An animal like the coral does not get to be a weed unless it has some remarkable abilities.

“The study shows that this is an important coral with a very complex and unique immune system, which may explain why it is able to survive in so many different locations,” said the paper’s lead author Ross Cunning, who conducted the research as a postdoctoral scientist at the UM Rosenstiel School and is now a researcher at Shedd Aquarium.

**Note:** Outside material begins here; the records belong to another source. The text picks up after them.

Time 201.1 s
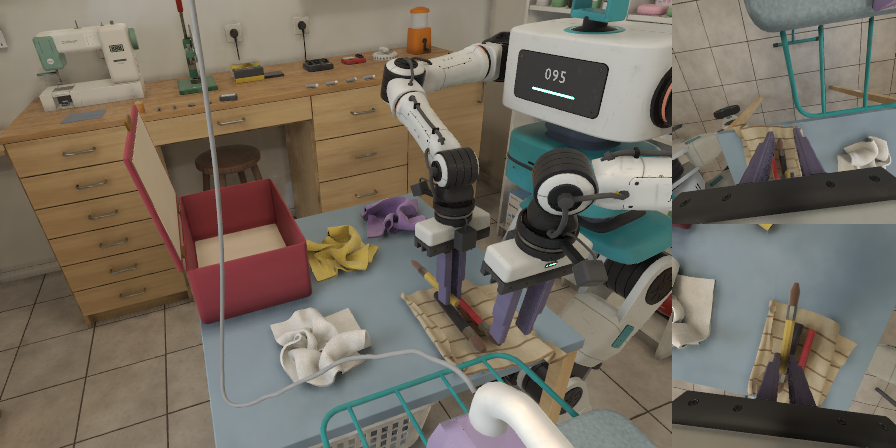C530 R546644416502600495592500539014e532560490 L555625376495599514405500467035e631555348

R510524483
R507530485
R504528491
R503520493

These results suggest that the evolution of an innate immune system has been a defining feature of the success of hard corals like P. damicornis, and may help facilitate their continued success under climate change scenarios. Paper. (open access) – R. Cunning, R. A. Bay, P. Gillette, A. C. Baker, N. Traylor-Knowles. Comparative analysis of the Pocillopora damicornis genome highlights role of immune system in coral evolution. Scientific Reports, 2018; 8 (1) DOI: 10.1038/s41598-018-34459-8 More.

But how does it just happen to evolve such different immune system? What is the probability of that happening by Darwinian means in the given period of time?